Assessment of Aglycones Isoflavone Profiling of Staple Indian Grain Flours and Soybean Sprout-Flour


  • Raman MANOHARLAL ITC Limited, ITC Life Science and Technology Centre (LSTC), Peenya Industrial Area, 1st Phase, Bengaluru-560058, Karnataka (IN)
  • Saiprasad V.S. GANDRA ITC Limited, ITC Life Science and Technology Centre (LSTC), Peenya Industrial Area, 1st Phase, Bengaluru-560058, Karnataka (IN)

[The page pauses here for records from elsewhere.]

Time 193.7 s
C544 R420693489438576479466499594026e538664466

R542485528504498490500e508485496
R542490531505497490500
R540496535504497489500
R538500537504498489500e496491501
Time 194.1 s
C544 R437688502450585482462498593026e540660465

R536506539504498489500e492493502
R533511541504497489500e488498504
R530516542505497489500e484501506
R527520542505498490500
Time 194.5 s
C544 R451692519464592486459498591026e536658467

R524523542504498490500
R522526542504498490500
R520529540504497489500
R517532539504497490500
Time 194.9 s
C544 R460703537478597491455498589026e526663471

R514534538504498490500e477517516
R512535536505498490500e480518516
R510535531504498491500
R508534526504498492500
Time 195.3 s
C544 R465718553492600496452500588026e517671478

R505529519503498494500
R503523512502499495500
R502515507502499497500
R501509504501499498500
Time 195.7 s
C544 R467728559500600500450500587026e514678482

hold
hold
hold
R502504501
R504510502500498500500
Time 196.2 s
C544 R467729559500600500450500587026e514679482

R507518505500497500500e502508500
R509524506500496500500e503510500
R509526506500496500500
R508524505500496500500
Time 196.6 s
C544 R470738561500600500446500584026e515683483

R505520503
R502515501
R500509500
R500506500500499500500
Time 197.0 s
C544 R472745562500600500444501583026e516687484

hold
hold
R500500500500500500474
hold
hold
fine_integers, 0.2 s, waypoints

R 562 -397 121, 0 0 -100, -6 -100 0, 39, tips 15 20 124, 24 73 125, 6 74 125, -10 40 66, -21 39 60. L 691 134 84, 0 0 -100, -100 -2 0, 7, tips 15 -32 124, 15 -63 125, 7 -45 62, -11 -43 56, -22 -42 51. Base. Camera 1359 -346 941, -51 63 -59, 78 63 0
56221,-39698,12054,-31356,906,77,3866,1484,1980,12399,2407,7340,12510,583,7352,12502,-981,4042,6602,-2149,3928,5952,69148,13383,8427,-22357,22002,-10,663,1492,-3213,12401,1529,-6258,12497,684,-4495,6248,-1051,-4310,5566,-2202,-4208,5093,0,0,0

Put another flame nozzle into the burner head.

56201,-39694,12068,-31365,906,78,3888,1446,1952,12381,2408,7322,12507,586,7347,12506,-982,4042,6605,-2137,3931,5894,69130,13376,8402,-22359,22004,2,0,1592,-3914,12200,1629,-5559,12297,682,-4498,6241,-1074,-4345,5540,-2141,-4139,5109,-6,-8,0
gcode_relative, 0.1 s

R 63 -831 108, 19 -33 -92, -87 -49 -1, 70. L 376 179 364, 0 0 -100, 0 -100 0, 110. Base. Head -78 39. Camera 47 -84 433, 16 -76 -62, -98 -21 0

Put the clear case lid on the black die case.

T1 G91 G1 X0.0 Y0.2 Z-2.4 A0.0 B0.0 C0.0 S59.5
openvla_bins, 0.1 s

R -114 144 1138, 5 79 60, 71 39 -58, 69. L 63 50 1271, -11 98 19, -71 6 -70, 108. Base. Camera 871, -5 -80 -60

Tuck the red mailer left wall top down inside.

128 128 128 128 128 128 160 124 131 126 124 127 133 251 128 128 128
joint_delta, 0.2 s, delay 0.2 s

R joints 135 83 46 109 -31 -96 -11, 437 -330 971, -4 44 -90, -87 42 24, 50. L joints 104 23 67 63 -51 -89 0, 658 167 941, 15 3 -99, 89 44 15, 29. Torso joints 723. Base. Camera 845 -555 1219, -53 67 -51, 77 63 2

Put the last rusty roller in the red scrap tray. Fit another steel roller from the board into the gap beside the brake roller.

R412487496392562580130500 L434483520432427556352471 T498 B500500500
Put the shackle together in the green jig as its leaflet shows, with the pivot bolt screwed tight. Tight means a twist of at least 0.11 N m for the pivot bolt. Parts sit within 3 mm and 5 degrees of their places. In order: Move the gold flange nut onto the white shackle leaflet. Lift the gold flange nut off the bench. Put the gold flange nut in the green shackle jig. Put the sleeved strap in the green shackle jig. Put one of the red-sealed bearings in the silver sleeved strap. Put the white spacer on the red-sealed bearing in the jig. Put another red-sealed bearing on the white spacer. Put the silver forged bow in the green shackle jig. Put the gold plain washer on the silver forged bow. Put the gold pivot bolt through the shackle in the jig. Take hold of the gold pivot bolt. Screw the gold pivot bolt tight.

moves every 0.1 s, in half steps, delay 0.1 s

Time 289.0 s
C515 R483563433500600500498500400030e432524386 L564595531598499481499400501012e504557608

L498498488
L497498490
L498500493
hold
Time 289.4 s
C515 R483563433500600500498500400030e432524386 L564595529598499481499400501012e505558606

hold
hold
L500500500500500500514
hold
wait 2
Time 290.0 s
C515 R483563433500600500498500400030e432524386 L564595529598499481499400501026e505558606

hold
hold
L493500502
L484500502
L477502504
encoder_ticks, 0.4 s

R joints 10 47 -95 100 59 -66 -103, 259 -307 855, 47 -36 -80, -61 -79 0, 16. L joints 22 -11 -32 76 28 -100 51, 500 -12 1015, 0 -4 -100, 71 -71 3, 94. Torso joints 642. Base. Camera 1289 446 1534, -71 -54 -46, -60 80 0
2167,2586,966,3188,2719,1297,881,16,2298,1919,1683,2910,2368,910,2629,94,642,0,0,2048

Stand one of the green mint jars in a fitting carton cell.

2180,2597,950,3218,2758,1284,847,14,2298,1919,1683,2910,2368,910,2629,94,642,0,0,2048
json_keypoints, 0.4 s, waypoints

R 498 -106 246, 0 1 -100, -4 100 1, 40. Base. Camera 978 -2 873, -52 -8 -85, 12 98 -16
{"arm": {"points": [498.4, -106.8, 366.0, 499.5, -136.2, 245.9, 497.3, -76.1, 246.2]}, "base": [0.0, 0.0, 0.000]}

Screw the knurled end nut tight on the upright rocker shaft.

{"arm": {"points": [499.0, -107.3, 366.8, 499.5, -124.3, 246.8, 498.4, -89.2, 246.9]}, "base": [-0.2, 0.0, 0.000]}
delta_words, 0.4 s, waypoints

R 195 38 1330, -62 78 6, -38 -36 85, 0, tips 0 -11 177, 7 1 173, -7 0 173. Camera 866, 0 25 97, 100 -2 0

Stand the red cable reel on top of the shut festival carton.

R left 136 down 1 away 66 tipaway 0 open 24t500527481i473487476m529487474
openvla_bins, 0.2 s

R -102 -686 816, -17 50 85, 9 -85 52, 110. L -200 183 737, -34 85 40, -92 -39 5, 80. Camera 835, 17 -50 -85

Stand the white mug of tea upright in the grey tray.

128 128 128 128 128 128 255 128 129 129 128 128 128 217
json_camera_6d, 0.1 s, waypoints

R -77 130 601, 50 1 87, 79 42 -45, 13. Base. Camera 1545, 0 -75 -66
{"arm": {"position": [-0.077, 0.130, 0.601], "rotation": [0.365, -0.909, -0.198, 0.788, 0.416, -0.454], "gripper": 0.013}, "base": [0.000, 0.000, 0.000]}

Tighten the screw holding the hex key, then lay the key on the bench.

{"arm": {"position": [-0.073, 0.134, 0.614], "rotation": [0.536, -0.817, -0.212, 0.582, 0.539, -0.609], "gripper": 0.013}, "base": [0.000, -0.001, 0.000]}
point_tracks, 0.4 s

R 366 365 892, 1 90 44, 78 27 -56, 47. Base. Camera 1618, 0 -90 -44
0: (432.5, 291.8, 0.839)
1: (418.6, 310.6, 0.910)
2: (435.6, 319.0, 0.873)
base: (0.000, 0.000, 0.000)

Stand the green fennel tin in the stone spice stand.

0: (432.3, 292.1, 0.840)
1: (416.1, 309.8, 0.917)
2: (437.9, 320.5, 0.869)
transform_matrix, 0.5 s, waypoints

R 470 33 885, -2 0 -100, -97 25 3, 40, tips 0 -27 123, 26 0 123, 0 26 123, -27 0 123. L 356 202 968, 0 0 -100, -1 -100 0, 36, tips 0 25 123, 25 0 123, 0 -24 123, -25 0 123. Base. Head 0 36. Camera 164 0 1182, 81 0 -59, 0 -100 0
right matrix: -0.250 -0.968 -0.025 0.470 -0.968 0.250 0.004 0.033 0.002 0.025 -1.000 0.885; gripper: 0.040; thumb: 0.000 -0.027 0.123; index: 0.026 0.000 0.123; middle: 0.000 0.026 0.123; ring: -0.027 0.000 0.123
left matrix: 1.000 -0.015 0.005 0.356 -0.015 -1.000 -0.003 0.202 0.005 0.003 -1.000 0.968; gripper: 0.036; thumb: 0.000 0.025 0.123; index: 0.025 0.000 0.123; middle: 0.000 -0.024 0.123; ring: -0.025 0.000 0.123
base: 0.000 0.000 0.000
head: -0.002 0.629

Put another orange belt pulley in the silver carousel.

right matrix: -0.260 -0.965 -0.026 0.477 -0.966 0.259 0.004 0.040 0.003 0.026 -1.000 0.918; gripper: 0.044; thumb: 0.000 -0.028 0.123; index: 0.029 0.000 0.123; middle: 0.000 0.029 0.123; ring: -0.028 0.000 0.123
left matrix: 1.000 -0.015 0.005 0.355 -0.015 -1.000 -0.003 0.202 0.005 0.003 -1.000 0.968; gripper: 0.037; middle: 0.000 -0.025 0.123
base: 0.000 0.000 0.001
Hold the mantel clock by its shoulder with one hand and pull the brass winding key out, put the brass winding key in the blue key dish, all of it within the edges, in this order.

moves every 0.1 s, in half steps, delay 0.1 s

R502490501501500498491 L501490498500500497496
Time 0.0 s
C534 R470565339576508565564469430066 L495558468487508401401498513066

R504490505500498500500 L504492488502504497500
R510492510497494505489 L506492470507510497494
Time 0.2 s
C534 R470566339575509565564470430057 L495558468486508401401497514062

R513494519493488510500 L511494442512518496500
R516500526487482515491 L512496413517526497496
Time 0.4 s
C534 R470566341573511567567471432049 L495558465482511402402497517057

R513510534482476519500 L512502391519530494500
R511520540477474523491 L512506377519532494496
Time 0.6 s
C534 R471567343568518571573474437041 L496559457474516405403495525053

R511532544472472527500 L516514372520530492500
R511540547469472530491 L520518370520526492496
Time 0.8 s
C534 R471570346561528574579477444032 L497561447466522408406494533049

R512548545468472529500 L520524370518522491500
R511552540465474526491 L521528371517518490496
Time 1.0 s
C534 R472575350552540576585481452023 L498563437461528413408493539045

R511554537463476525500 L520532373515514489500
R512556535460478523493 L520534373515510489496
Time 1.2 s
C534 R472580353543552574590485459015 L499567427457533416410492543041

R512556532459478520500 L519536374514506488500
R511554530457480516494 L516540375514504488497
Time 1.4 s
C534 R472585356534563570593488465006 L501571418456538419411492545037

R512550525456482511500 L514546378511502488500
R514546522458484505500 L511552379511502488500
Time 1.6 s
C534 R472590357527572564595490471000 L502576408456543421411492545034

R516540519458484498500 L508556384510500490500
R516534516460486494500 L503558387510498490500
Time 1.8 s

daidzein; flours; genistein; glycitein; HPLC; isoflavones


In the present study, investigation of fourteen traditional and most commonly used Indian staple grain flour types (viz. wheat, white rice, processed little millet, maize, all-purpose/refined wheat flour, chickpea flour, toasted gram flour, little millet, quinoa, soybean, white millet, pearl millet, semolina/cream of wheat and finger millet) was undertaken for the assessment of 3 major bioactive aglycone forms of isoflavone (IF): daidzein (DI), glycitein (GY) and genistein (GN), with a special interest on the effect of sprouting on total and individual IF components. The obtained results showed that the content and composition of total IF were negligible among all the investigated flours except for soybean, wherein detectable total (227 mg kg-1) and individual IF (45, 129 and 53 mg kg-1 for DI, GY and GN respectively) components were observed. From soybean mature seeds to sprouts formation with ~80% germination rate at a pilot-scale, a 31% increase in total IF (298 mg kg-1), characterised by an individual and respective increment of 30% (58 mg kg-1), 25% (161 mg kg-1) and 48% (78 mg kg-1) in corresponding DI, GY and GN components, was observed. The current results demonstrated that for the Indian scenario, contribution of aforementioned grains, other than soybean in daily dietary intake of IF is negligible and sprouting represents an effective way to enhance the endogenous IF content.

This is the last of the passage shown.